Joe: Quite a few. [laughs] There were a couple of sessions where I had to play some pretty tough mallet parts, for instance, for the movie Mame. It wasn’t so much whether it was a xylophone part or a snare drum part that was difficult. What was hairy about it was the music in general was so difficult, with all kinds of changing meters. When we did The Outlaw Josey Wales and The Wild Bunch with Jerry Fielding, there were so many changing meters. I played timps on The Fugitive, a more current movie, and that was a pretty tough part, again with changing meters all over the place.
When I used to do albums with Toto, originally I would go in there and play tambourine, vibes, a little conga…but all of a sudden, the musicians in the rock bands became very sophisticated. People like Lenny Castro, who is a specialist in certain areas, began to come in. If they want a vibe player, they go out and get Larry Bunker or Emil Richards. Advertisement
I think one of the most pressured moments I ever had was overdubbing for Jeff and David Paich. Guys like that and James Newton Howard are so finicky about the time. If you play on top, they notice it in two seconds. I might think I was right with the click, but they could say I’d have to still hold back. Before Jeff passed away, I overdubbed on “Jake to the Bone.” That tune was in seven, and Jeff wanted me to play muffled bell plates. These are steel plates, and I played them with triangle beaters. Then I had to play tabla on a ballad. Everybody would leave the room and it would be just Jeff and me in the studio until things got pretty tight. Then Paich would walk in, which made it more intense.
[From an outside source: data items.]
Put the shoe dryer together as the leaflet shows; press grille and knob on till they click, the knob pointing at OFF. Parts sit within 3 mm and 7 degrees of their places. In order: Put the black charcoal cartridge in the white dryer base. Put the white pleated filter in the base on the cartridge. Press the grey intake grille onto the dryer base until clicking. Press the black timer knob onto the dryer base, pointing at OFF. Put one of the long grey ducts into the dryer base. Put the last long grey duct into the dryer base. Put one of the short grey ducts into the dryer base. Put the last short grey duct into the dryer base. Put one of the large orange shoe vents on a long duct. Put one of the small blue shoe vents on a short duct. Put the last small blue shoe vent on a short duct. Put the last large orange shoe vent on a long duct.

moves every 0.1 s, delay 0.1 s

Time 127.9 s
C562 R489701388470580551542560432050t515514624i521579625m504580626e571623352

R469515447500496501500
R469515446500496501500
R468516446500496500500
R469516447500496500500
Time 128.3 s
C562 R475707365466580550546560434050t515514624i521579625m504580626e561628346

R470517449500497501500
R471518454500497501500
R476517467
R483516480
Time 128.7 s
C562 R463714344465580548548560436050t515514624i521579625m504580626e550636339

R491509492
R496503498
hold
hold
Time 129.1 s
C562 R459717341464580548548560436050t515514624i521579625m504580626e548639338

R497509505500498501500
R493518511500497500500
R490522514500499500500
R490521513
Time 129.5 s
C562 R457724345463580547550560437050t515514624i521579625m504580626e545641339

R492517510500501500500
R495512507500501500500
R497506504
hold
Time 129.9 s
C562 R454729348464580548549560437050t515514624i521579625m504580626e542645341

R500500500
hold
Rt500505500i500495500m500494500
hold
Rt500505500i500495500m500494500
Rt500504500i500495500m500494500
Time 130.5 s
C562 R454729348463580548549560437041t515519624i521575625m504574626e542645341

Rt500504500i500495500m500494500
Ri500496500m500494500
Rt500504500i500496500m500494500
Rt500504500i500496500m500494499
Those were some pretty scary moments.
On the album before that, The Seventh One, we did “Mushanga.” It was rare that they used me on congas, but Jeff wanted me to play congas and squeeze drum on that track. It was a pretty hip rhythm, like an African type of thing. It was just Jeff and me. He wanted to see what it sounded like with congas, so I started playing and he said, “Hey, that’s pretty decent, let’s keep it. I want you to do it.” “You sure you don’t want to wait for Lenny?” “No, no, you do it.”
Then there was the night I was doing Blood In and Blood Out with Bill Conti when Jeff passed away. I was playing tabla when the stagehand came over and tapped me on the shoulder and said I needed to call my daughter immediately. I knew something was seriously wrong because he wouldn’t have come over right in the middle of a take. I thought something had happened to my wife—why would my daughter be calling? I went to the phone and came back and explained they had just rushed Jeff to the hospital. The contractor said, “We need one more take on that.” We were so close and it was just a forty-second cue. It was difficult in the respect that I was playing tabla and I had to play with a click track. There wasn’t anything to read except bar lines; I was ad-libbing what he asked for—a hip rhythmic part. So I did one more take and jumped in the car. That was crazy. To be honest with you, I was probably in shock. I didn’t even know what I was doing. Advertisement
MD: Can you think of any lessons—musically or politically—that you’ve learned along the way?
Joe: If you get along with people and don’t have an attitude, you can make it in the business. But you do have to be a great player. Musicians are a commodity. There are guys who get on the phone and hustle themselves. I couldn’t do that, but there’s nothing wrong with being a good competitor. You don’t have to be malicious or step on anybody’s toes while you’re blowing your own horn. Get seen, get to know people, and be the best at what you do.